只不過,小柒并非是喜歡在生活中依靠他人的性子,雖說她感激晟祺許諾對她一輩子的維護,不過她好歹要做沒了晟祺的庇護,也能活下去的小狐妖。
她一把推開晟祺,道:“我們北荒雪狐家,從來不在乎這些虛禮的。”她順便指了指堆在地上的聘禮,“若非要送聘禮,教我劍術便是。我可不想嫁給你以后,被人指指點點地說,北極戰神娶了一只除了狐媚惑眾外,其余什么都不會的君后。”
“有骨氣!”晟祺對她的欣賞更是多了一分,從未想到她還有這樣決絕的一面,常人女子,盡都想嫁于一位有權有勢的夫君以求得庇護,安穩余生,而她,卻希望與夫君勢均力敵,不虧是北荒帝姬。
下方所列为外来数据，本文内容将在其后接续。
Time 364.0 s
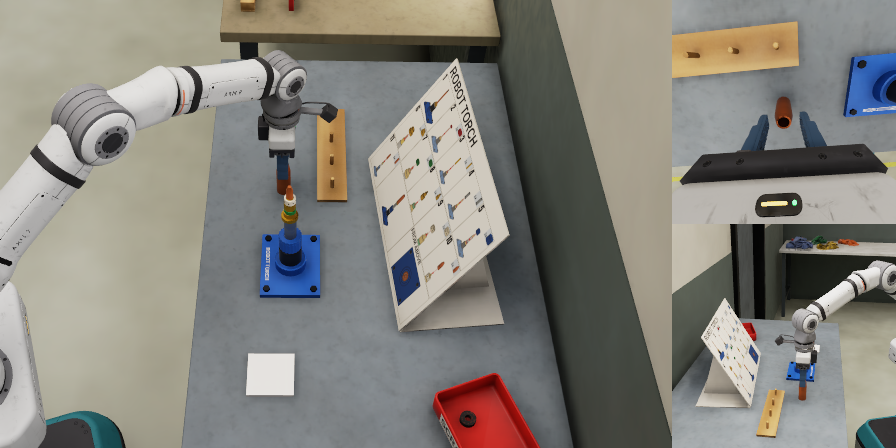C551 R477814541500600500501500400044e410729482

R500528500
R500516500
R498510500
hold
“你到底答不答應?你要不答應,我是不會同意嫁于你的,排隊求取我的六界才俊們可是從北荒一路排到了南荒。”她驕傲的眼神挑釁著晟祺,逼迫她答應。
“明日寅時三刻,北冥山上,為師等你。”
說罷,拂袖離去。
“寅時三刻?這么早啊?”小柒愣在原地,腦中唯一的想法只剩下今夜自己還能睡上幾個時辰。